Today Longfellow’s Wayside Inn is the oldest operating inn in the United States. Guests come from far and wide to enjoy the quaint scenery of Sudbury and the historic 1700s decor. Many get more than they are asking for however when they are greeted by the old hostess of the guest house. Jerusha Howe took over responsibilities for her brother Lyman as he began to drink heavily. She would entertain guests with her stupendous piano playing and owned the first piano in all of Sudbury. She was quite beautiful and as such had many suitors. While this is all hearsay, as there are no portraits of her, it has been well documented by folklore throughout the ages. She was known as the Belle of Sudbury and her hand in marriage was well sought out by many. One day an Englishman swept her off her feet and promised to marry her. But first, he would have to return to England on business. He would be back he said and the two would start a family together.
Poor Jerusha waited. She waited for many years but the Englishman never returned. Little is known about him, including his name, and as such, there is no indication of where he went. However, Jerusha kept a diary and two short entries indicate a heartbreak.

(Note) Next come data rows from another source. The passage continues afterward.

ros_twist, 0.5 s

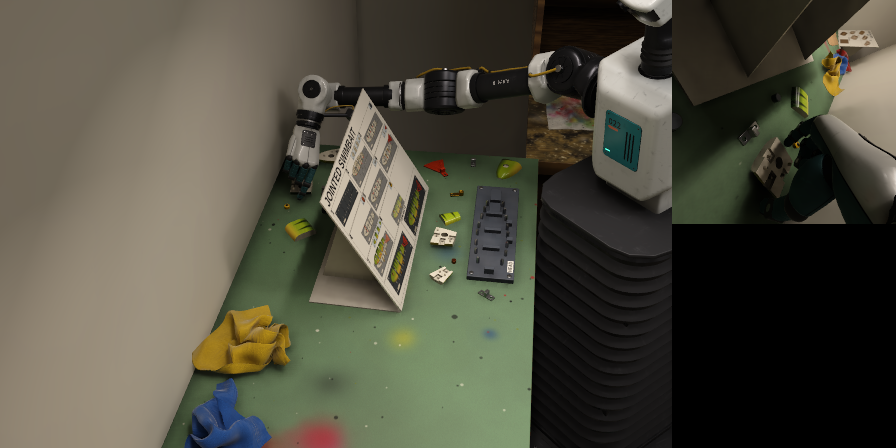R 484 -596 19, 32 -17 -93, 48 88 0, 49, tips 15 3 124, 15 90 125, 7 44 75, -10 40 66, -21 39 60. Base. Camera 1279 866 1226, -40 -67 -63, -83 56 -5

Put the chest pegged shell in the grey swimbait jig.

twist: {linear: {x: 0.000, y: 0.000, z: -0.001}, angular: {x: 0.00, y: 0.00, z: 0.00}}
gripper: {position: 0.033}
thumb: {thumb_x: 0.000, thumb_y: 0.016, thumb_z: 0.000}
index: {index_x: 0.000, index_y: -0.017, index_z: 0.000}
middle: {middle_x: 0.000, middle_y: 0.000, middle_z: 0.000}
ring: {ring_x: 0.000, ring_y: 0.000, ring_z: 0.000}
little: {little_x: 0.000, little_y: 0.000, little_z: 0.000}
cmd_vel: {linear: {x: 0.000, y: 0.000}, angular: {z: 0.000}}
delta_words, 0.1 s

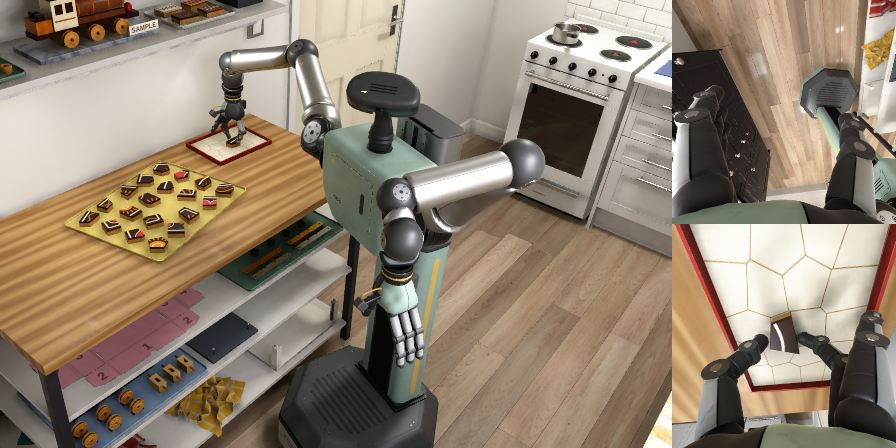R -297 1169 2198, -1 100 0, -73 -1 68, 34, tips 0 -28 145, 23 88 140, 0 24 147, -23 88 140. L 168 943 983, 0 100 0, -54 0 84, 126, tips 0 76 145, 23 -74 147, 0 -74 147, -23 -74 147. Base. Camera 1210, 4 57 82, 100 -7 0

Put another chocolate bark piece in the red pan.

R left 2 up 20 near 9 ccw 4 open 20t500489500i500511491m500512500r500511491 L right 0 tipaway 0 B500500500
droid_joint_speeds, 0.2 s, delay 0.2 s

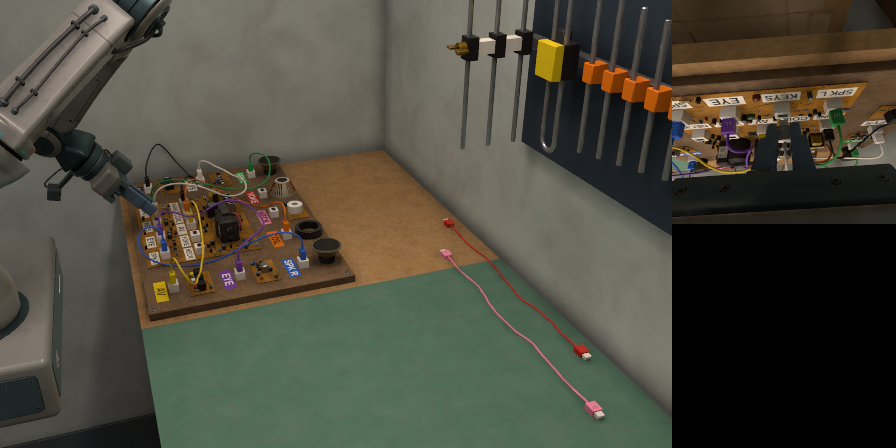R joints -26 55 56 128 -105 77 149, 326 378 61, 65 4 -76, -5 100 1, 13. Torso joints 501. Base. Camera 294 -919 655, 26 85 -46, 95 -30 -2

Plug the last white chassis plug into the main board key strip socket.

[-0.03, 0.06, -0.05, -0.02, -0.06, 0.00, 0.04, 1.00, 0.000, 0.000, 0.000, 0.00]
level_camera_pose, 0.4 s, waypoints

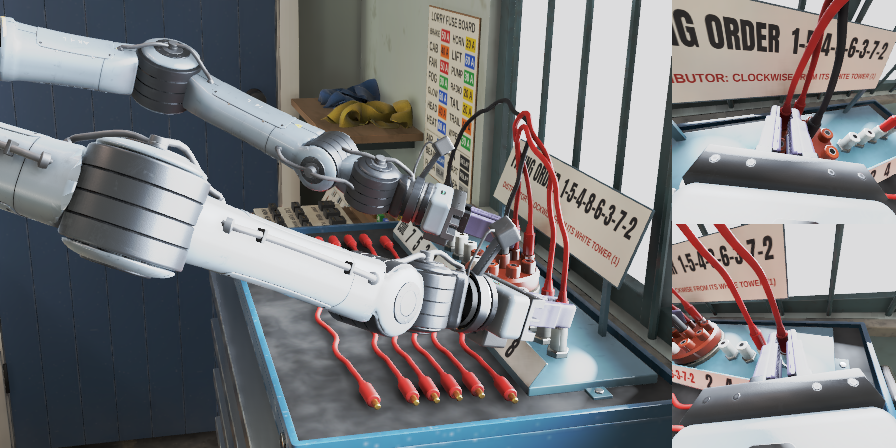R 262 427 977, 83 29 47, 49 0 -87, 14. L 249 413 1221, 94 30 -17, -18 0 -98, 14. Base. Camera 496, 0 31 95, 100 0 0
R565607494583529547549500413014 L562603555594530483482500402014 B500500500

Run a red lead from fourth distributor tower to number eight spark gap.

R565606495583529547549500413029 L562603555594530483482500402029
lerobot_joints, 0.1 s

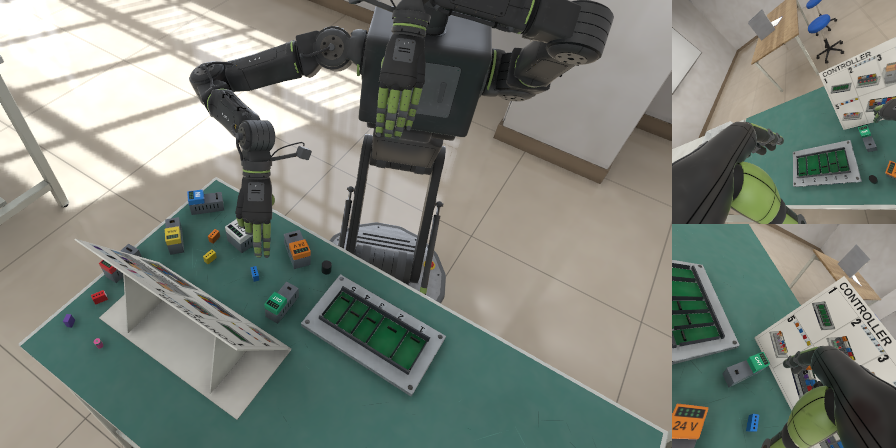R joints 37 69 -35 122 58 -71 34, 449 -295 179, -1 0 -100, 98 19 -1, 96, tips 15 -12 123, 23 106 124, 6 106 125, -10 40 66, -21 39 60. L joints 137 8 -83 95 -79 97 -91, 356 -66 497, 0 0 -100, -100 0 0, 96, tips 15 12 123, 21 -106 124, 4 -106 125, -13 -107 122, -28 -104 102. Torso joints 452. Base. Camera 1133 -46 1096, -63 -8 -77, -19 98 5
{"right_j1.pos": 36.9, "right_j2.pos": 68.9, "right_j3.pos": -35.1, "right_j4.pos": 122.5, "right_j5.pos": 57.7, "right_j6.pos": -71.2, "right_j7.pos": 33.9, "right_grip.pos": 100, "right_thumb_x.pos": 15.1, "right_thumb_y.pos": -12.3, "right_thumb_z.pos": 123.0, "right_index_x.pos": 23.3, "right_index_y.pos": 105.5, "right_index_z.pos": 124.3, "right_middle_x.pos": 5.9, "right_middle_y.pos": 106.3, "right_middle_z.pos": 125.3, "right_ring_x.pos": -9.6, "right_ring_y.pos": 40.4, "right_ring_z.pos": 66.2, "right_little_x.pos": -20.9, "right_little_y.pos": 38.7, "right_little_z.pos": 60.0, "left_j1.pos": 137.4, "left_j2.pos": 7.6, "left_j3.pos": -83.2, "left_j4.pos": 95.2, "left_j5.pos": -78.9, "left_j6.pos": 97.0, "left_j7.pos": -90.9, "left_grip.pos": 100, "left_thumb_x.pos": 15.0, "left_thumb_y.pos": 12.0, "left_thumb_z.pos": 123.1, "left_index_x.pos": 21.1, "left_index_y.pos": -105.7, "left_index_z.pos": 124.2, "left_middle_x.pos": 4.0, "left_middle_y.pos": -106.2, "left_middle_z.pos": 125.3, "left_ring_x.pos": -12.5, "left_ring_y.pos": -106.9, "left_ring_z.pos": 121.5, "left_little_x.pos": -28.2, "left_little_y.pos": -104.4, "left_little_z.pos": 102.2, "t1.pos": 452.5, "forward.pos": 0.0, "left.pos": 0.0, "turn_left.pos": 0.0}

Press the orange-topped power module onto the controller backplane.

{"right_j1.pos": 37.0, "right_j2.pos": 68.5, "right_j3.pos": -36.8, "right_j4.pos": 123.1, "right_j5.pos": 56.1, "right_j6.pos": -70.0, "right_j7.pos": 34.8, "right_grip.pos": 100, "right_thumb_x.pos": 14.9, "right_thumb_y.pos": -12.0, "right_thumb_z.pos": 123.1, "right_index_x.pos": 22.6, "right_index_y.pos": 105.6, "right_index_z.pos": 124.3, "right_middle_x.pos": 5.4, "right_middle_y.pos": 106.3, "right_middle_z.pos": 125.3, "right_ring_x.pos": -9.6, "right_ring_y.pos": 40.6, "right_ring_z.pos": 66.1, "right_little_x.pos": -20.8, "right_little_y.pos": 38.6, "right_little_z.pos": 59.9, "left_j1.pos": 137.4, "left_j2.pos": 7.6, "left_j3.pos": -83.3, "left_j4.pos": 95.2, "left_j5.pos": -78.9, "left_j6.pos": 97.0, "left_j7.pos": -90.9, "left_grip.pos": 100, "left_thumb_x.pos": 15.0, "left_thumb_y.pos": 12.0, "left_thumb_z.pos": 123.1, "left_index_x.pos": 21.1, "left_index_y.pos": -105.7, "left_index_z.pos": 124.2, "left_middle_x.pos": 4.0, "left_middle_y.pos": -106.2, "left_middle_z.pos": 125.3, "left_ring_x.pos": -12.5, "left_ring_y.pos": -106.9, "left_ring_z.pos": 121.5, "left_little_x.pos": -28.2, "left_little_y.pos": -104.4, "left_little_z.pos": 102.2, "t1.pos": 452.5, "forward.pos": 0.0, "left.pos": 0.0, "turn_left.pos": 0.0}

But Jerusha died young and alone, at the age of 44, in 1845. Many believe in a broken heart. As the Inn passed hands, and the years went on, many guests began to see her spirit, Often appearing in room 9 and sometimes 4. Her spirit, still lonesome, often cuddles up to male guests in the middle of the night. Many guests have seen strange lights in the parlor and in their bedrooms. Most chillingly the sound of her piano can often be heard reverberating through the old hallways. “Copenhagen Waltz” is a favorite of hers and emanates from thin air when the inn is most empty.
Secret Drawer Society
In an ode to her diary, many guests keep detailed records of their sightings of her. Leaving these notes in the nooks and crannies of the hotels for others to find. Her perfume is smelt wafting throughout the hotel and had been for quite some time. She is not limited to her old bedroom and has been seen in the parlor. Leaning on the fireplace in a blue dress, welcoming guests into the inn. Her hospitality lives on into the afterlife along with her broken heart. She seems to be a friendly spirit and only desires company. Keep this in mind this Valentine’s Day and appreciate the ones who want to stick around. Knowing that a broken heart proceeds into the afterlife can only be a telling sign of the almighty power of love. US Ghost Adventures wishes all you lovers a happy Valentine’s Day!